Jen Karetnick
​Image by Alexander Krivitskiy from Unsplash                                                                                    

Jen Karetnick's fourth full-length book is the 2021 CIPA EVVY Gold Medal winner The Burning Where Breath Used to Be (David Robert Books, September 2020). Forthcoming books include Hunger Until It's Pain (Salmon Poetry, spring 2023) and the chapbook What Forges Us Steel: The Judge Judy Poems (Alternating Current Press). She has won the Tiferet Writing Contest for Poetry, Split Rock Review Chapbook Competition, Hart Crane Memorial Prize, and Anna Davidson Rosenberg Prize, among others, and received fellowships from the Vermont Studio Center, Artists in Residence in the Everglades, the Deering Estate, Maryland Transit Authority, and elsewhere. Co-founder and managing editor of SWWIM Every Day, she has had work recently or forthcoming in American Poetry Review, Another Chicago MagazineCrab Creek ReviewCutthroatDIAGRAMJet Fuel ReviewNotre Dame ReviewThe Penn ReviewRuminateTar River PoetryTerrain.org, and elsewhere. See jkaretnick.com.
Pretzel


When the endocrinologist asks if I am anorexic I think 
about how in college I would use my two obverse teeth 
to nibble the crystallized salt off the cement of a sourdough 
twist, then quietly heave it in the trash rather than let 
the sand of it, crushed and sodden, enjamb my molars.

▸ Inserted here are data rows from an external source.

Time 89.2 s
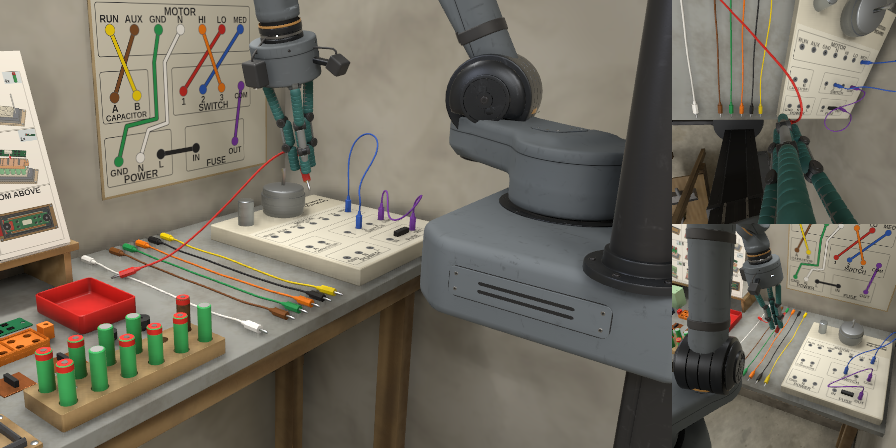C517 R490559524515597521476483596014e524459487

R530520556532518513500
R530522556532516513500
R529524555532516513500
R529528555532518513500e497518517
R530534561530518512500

I think about how, anxious in high school, I would skip 
weekday meals, cycle my ten-speed ten miles, make a pit 
stop at the 7-Eleven to buy a diet soda and a fat thumb 
of pickle, tongs aimed at the smallest, quick-salted cuke 
bobbing in a plastic jug the size of a wheel. About the 

Saturdays and Sundays organizing workouts to burn off 
a solo pop-top jar of baby shrimp floating in cocktail’s 
plasma zing. Sit-ups in my room. Foot always tapping in 
vivacissimo rhythms for acquiring additional caloric 
burn. Salt in, salt out—an axiom toward a calcium and

collagen reveal. How could I know my body would pare
away like a canyon as I aged, like a leg of a peninsula licked 
and chewed by waves. How carved and fixed I would become, 
landscape of immeasurable disease. Decades away, I claim 
such urges are gone, even as memories jog back. She quizzes 

me anyway on my diet. Walks me over to be re-weighed. 
Maybe the nurse was wrong, she says, then exclaims about
my BMI, juries the medications I take to maintain status quo, 
scolds me about my spongy bones, reclaimed from brine. 
She wants me to see myself through her eyes—sunken, sieved,

coral for tropical fish—failing to find my job as food critic 
ironic, insisting this quixotic knot is of my own tying. So 
again I look to snacks thought up by Italian monks, built into 
praying arms, crux of flour and fluid and salt. Or a braid, a slim 
stick, a rod, Catholic kazoo I hum any starvation through, 

thanks to Swiss immigrants who brought them to North America 
in the nineteenth century to hunt on Easter morning, proxy cadavers
for Jesus. These days it’s not my hunger that’s apparent, it’s how 
I satisfy it with wheat harvested by Midwestern combines, the grit 
and crunch I take on so brazen that no one need equate it with disorder.